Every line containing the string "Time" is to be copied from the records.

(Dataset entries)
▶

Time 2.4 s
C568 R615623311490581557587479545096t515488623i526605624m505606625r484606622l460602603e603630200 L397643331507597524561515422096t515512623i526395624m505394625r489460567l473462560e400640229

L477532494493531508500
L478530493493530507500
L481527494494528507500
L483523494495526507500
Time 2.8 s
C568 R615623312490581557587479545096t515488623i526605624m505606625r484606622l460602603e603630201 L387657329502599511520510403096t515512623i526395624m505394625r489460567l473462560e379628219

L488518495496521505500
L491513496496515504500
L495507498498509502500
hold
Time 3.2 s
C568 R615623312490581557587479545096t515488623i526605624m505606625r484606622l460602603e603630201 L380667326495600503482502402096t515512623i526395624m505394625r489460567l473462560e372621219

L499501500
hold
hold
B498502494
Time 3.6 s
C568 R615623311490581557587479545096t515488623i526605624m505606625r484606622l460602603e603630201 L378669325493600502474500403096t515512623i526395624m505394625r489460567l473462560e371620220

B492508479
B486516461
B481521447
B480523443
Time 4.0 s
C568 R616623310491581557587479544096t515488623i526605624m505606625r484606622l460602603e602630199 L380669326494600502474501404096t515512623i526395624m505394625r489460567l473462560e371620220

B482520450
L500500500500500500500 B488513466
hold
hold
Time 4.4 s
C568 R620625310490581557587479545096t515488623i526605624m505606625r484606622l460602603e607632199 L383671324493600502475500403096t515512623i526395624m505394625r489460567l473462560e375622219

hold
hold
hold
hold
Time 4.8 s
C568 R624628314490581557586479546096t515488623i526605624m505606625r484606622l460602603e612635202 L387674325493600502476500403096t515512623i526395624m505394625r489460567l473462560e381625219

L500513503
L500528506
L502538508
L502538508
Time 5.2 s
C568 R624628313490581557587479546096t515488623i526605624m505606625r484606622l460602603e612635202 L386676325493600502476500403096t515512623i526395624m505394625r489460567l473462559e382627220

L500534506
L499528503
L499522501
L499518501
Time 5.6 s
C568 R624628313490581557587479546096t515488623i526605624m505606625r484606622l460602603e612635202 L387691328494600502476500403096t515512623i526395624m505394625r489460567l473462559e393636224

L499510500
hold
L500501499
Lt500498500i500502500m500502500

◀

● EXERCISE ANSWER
Time 2.4 s
Time 2.8 s
Time 3.2 s
Time 3.6 s
Time 4.0 s
Time 4.4 s
Time 4.8 s
Time 5.2 s
Time 5.6 s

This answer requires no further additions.